Growing up as the eldest of four girls, I never had the chance to experience the barbershop vibe. My haircuts were usually bowl cuts done at home, and barbershops were a mystery reserved for boys—those who didn’t have to worry about their looks. I often envied the freedom of being a boy, especially during my teenage years filled with typical girl dilemmas: my first bra, perms, and questionable makeup choices. I fantasized about waking up as a boy, throwing on a comfy shirt, and stepping out without the fear of scrutiny. If I couldn’t live that dream myself, I would vicariously experience it through my sons.
While I know that as they grow older, they might want more say in their hairstyles, I felt confident that my five-year-old son would still let me make the call. So, three days ago, I took him for a haircut, thinking it was time to trim the rapidly growing locks. The barber suggested a shorter style that would last through summer, and I agreed, not anticipating the fallout.

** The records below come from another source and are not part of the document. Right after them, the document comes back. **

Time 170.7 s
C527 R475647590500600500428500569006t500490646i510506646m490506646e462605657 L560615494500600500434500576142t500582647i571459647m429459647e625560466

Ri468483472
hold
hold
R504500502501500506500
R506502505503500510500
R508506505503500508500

Ten minutes later, after the haircut was done, I turned to see my son’s face, and it was anything but happy. “Too short!” he cried, arms crossed protectively over his head. I smiled awkwardly at the barber, assuring her it was what I had asked for. It was short, but not too extreme. Still, the sudden change must have been shocking for him.
“You look great! Very handsome!” I tried to reassure him. But he continued to sulk, chanting “Too short!” as we headed to the car. “I look bald,” he lamented.

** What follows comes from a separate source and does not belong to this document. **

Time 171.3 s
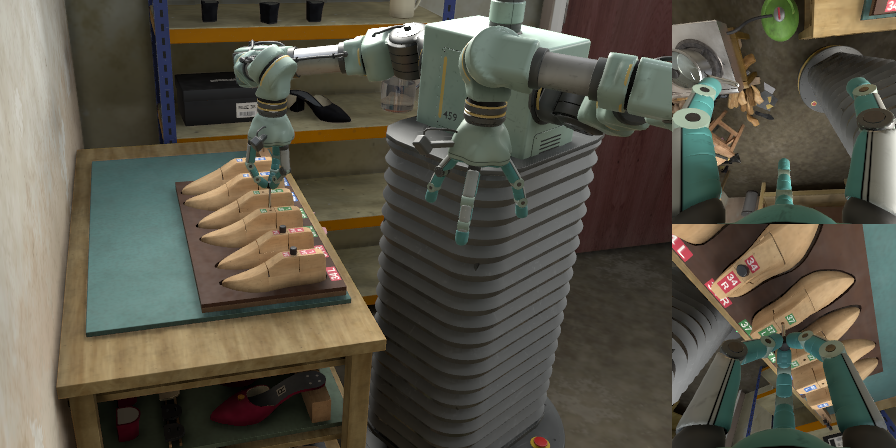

I couldn’t help but roll my eyes, thinking, “Come on, it’s just a haircut!” Over the next few hours, I attempted various tactics to help him feel better: “You look older,” I said. “You’re almost 7!” He countered with, “I look old and bald.” I tried to reassure him that many boys had short hair for summer, but he insisted, “No one I know.”

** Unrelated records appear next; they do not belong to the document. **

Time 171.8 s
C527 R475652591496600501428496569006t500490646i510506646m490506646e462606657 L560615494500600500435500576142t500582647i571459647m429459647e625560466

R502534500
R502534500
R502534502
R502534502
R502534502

I even mentioned, “Daddy has short hair too!” but he flat-out rejected that idea. Finally, I offered an apology, admitting I didn’t realize he wouldn’t like it and promised not to cut it that short again. Still, he insisted on wearing a hat to camp, fearing ridicule from everyone for being “bald.”
I couldn’t dismiss his feelings, as I remembered my own anxiety about fitting in back in school. How many times did I worry about my outfits, desperately wanting to express my individuality but also terrified of judgment? My son, who is usually brimming with creativity at home, seemed to be wrestling with similar fears about fitting in.
It dawned on me that my assumptions about boys being carefree were naive; he clearly has his own thoughts on how he wants to present himself—and I need to respect that, within reason. No ponytails or mullets, though!
If you’re interested in more thoughts on parenting and insemination, you can check out this article on home insemination and for more information on pregnancy, visit Womens Health. Also, you might want to explore Cryobaby’s at-home insemination kit for more insights.
Summary:
In my journey as a mother, I’ve learned to navigate my sons’ evolving preferences, especially regarding their haircuts. What once seemed trivial became a significant issue for my five-year-old, highlighting the complexities of childhood insecurities. It’s essential to support their choices while maintaining some boundaries, not to mention that every haircut is a journey in itself!